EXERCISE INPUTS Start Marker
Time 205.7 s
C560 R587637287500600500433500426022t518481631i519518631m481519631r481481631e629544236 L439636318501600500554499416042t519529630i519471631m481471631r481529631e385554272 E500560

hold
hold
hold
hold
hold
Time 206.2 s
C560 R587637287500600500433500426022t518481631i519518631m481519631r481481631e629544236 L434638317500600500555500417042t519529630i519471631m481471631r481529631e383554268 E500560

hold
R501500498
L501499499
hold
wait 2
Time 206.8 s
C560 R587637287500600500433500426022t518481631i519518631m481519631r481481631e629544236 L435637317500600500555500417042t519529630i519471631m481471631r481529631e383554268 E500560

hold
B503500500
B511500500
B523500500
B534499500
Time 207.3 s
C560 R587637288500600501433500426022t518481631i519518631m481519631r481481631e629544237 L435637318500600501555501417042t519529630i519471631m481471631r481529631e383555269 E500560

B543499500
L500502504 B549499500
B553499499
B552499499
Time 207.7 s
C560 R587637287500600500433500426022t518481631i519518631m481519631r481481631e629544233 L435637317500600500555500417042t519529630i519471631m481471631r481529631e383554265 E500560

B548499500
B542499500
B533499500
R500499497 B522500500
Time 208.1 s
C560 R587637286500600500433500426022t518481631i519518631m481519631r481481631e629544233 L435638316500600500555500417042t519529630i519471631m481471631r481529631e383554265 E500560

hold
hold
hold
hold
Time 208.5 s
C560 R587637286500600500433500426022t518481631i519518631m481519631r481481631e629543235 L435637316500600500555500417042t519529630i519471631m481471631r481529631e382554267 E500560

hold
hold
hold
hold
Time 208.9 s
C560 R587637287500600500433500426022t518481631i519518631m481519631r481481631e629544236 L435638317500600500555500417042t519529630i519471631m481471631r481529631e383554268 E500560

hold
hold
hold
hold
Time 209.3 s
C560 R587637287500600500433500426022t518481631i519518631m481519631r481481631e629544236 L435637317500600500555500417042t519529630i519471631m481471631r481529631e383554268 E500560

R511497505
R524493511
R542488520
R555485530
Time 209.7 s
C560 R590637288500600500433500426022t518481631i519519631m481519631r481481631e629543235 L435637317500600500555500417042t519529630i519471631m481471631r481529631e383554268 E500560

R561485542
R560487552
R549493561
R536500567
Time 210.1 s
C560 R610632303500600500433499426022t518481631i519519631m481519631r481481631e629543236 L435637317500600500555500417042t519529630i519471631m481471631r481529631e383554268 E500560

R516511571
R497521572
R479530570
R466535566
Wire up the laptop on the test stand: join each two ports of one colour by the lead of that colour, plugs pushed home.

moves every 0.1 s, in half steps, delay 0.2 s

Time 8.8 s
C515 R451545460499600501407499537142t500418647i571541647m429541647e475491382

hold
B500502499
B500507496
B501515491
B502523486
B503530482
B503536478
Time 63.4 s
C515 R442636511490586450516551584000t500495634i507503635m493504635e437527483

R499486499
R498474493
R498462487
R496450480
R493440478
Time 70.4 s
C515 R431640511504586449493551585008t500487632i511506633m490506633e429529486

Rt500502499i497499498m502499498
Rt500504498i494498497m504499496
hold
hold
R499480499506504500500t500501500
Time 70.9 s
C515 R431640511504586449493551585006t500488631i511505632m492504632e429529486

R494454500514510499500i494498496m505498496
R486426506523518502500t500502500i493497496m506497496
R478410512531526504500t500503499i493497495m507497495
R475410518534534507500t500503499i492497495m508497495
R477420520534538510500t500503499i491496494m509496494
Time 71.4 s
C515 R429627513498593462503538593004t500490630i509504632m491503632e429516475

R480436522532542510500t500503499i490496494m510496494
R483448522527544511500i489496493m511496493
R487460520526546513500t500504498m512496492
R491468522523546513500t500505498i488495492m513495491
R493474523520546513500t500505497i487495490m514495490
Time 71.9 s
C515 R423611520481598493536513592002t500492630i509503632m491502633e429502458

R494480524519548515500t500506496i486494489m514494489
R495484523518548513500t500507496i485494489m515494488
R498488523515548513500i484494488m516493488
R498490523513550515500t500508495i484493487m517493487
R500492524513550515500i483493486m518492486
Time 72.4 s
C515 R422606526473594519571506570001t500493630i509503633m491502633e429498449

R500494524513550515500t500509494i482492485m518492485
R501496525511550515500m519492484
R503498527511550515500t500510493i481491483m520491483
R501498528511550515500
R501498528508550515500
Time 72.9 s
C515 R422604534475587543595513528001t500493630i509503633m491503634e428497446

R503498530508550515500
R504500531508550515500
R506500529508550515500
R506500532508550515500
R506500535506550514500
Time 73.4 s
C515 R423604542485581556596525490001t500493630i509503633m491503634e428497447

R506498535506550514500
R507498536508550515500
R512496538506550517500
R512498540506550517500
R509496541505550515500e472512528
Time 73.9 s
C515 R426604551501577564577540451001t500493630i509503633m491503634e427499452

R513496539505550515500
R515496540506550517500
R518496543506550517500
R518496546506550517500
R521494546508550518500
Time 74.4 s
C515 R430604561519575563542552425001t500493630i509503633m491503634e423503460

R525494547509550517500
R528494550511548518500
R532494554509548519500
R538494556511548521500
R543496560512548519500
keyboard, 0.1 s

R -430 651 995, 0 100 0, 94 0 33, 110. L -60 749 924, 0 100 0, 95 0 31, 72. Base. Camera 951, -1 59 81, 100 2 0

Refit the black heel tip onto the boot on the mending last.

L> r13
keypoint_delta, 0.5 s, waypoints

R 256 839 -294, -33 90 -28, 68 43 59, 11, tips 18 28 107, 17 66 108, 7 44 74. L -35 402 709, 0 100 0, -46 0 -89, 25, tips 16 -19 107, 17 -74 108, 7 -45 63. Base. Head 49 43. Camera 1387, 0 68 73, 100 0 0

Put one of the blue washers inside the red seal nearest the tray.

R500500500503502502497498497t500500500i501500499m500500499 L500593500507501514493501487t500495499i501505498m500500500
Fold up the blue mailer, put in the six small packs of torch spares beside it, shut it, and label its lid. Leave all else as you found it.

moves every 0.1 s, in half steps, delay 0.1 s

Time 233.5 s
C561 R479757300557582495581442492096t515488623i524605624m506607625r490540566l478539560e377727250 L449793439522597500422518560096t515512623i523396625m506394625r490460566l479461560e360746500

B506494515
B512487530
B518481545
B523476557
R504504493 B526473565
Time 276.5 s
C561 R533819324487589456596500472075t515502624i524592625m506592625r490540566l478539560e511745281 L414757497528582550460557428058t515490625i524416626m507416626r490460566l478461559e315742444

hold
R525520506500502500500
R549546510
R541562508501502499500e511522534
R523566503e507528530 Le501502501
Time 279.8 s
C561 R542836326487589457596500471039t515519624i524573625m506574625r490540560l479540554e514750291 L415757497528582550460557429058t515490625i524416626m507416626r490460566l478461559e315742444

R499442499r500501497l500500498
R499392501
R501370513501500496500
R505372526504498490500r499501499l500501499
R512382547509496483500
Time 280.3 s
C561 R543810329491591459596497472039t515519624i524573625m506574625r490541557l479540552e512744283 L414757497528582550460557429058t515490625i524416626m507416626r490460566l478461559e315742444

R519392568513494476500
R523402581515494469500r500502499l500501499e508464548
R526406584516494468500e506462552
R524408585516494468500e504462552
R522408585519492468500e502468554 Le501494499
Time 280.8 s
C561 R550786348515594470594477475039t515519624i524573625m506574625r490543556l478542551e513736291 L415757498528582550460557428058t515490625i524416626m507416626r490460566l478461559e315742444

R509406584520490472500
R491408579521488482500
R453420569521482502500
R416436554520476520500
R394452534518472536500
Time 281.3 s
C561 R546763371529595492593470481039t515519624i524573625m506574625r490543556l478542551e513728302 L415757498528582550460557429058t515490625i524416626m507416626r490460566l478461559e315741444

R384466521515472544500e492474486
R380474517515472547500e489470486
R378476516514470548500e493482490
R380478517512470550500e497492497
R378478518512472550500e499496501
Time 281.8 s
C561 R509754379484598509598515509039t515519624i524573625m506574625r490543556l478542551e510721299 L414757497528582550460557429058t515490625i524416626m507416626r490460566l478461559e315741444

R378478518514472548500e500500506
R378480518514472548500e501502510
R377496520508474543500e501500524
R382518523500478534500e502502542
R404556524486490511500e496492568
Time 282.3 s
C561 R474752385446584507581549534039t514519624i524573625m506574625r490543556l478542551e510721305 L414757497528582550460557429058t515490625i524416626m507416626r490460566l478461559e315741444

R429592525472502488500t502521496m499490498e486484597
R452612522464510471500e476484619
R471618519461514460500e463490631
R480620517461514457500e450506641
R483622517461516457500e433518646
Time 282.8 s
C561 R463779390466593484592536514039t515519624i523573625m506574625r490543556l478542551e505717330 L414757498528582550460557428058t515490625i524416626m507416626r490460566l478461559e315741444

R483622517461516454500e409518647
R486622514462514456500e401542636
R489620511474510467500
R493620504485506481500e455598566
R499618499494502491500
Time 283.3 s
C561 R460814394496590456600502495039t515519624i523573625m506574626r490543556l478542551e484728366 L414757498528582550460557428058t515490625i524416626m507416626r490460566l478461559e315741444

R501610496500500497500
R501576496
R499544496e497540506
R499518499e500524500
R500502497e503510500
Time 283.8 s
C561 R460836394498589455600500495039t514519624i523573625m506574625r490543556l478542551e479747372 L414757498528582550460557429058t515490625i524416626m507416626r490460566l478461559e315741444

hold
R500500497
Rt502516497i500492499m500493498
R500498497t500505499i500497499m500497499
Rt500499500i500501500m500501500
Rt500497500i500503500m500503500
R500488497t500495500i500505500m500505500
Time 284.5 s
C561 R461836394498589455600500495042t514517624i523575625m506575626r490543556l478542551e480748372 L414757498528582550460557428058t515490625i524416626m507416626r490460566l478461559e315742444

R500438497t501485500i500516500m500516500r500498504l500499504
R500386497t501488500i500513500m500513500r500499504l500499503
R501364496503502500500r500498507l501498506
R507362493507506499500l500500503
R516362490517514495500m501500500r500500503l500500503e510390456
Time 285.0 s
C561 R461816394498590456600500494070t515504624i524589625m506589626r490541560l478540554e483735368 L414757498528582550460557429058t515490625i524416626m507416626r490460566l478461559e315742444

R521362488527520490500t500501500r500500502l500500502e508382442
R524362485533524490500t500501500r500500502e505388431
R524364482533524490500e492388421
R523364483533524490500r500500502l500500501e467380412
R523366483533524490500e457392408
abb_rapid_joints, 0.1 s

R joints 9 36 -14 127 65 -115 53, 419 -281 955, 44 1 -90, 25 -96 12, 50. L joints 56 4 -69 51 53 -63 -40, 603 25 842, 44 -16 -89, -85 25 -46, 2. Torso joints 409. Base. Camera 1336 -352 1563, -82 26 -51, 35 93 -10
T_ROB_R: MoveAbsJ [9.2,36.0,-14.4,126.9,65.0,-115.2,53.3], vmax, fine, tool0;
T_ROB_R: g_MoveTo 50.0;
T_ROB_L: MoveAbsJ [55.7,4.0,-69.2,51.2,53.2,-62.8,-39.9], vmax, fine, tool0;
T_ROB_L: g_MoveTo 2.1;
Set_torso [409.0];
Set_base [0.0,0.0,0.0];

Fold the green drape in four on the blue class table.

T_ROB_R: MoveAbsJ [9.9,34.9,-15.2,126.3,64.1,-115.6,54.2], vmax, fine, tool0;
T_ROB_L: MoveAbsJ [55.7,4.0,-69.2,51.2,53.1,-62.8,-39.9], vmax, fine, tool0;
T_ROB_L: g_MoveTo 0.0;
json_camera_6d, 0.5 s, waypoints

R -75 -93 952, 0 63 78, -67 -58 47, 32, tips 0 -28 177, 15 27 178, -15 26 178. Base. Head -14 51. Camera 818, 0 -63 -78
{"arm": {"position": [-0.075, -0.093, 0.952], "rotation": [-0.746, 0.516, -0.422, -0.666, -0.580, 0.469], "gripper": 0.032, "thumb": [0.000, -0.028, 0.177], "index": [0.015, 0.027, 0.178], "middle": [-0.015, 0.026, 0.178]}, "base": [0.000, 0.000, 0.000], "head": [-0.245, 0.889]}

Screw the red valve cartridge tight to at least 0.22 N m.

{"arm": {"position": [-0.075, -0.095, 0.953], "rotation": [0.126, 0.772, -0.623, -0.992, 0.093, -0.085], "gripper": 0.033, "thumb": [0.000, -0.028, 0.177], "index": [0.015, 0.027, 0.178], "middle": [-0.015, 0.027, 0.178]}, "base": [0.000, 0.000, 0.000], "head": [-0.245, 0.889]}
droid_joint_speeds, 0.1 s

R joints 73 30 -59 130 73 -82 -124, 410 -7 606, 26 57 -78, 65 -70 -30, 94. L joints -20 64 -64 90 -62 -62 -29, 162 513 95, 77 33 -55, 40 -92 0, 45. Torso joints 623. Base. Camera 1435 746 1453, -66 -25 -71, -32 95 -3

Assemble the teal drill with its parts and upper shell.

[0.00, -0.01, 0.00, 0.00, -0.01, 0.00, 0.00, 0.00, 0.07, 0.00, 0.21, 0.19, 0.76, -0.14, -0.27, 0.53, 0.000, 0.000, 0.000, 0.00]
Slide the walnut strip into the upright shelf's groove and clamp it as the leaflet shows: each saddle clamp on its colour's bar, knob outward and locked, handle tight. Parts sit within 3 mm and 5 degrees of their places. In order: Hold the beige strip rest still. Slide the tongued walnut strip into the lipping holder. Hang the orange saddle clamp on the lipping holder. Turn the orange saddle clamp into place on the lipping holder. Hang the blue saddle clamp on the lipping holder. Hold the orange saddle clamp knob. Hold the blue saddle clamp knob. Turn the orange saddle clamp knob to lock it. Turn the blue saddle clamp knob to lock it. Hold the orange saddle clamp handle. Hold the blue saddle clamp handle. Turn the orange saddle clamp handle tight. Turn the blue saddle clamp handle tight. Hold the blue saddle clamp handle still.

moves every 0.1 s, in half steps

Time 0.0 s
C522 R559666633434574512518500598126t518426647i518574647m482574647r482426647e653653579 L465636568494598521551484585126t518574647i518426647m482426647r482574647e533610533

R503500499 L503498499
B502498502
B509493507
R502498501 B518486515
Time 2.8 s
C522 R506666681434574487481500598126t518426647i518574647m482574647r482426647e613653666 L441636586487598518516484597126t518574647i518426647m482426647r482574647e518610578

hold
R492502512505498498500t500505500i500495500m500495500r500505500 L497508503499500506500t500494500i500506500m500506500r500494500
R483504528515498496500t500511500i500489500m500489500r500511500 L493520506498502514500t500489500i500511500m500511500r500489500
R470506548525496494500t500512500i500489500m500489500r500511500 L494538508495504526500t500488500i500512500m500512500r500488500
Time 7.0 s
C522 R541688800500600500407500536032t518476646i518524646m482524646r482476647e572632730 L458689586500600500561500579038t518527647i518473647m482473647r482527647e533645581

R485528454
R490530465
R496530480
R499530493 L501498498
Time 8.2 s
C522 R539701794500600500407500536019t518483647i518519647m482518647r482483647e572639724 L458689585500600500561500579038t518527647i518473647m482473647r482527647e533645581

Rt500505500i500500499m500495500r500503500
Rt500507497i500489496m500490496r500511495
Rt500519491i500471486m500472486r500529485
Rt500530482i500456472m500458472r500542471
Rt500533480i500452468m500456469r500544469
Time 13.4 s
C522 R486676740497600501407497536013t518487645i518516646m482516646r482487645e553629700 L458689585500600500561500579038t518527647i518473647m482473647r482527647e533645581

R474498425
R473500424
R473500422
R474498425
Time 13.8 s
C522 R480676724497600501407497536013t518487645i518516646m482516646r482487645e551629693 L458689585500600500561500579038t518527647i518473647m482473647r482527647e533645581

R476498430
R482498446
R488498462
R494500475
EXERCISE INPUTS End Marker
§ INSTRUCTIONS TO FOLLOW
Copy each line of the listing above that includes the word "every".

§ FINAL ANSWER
moves every 0.1 s, in half steps, delay 0.2 s
moves every 0.1 s, in half steps, delay 0.1 s
moves every 0.1 s, in half steps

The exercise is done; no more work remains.